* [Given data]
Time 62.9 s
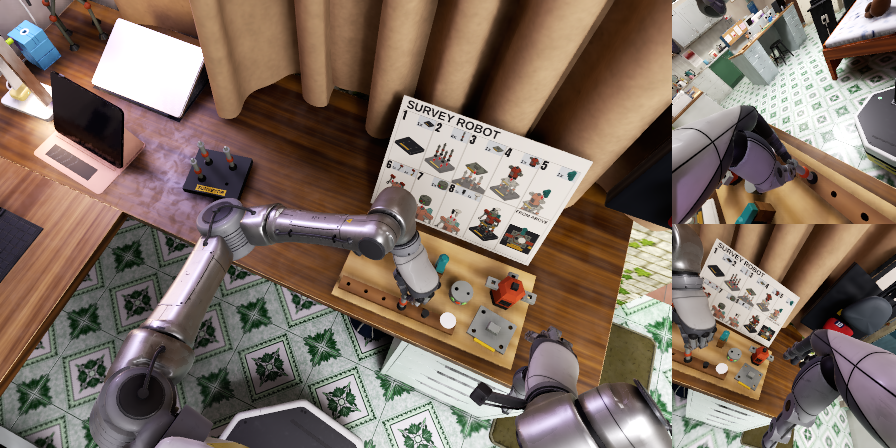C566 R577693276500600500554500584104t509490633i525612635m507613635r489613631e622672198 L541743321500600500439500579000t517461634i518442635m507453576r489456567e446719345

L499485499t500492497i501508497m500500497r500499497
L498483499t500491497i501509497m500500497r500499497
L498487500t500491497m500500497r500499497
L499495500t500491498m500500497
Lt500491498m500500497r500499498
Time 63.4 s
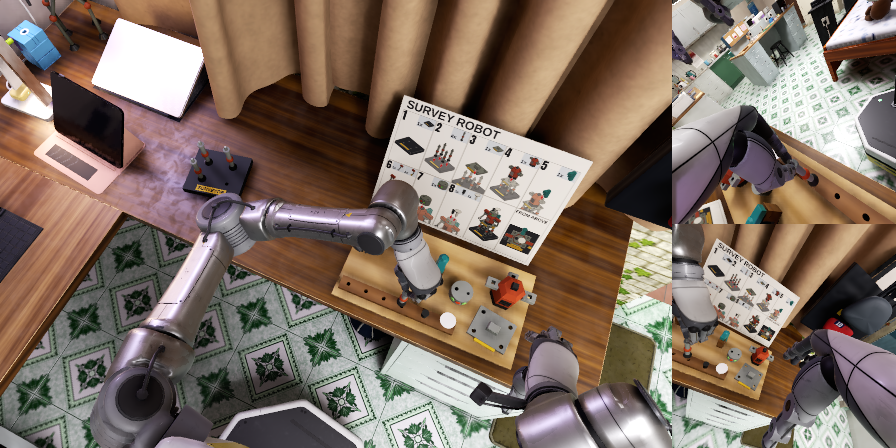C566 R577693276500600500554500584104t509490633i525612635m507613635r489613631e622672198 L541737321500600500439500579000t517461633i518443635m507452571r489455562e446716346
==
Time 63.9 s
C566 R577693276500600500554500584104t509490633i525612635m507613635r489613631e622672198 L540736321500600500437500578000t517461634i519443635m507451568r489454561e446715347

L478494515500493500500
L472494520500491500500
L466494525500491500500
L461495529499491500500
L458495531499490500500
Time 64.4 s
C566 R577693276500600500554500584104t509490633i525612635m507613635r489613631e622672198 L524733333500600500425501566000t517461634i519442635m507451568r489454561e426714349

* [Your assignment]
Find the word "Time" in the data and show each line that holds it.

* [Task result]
Time 62.9 s
Time 63.4 s
Time 63.9 s
Time 64.4 s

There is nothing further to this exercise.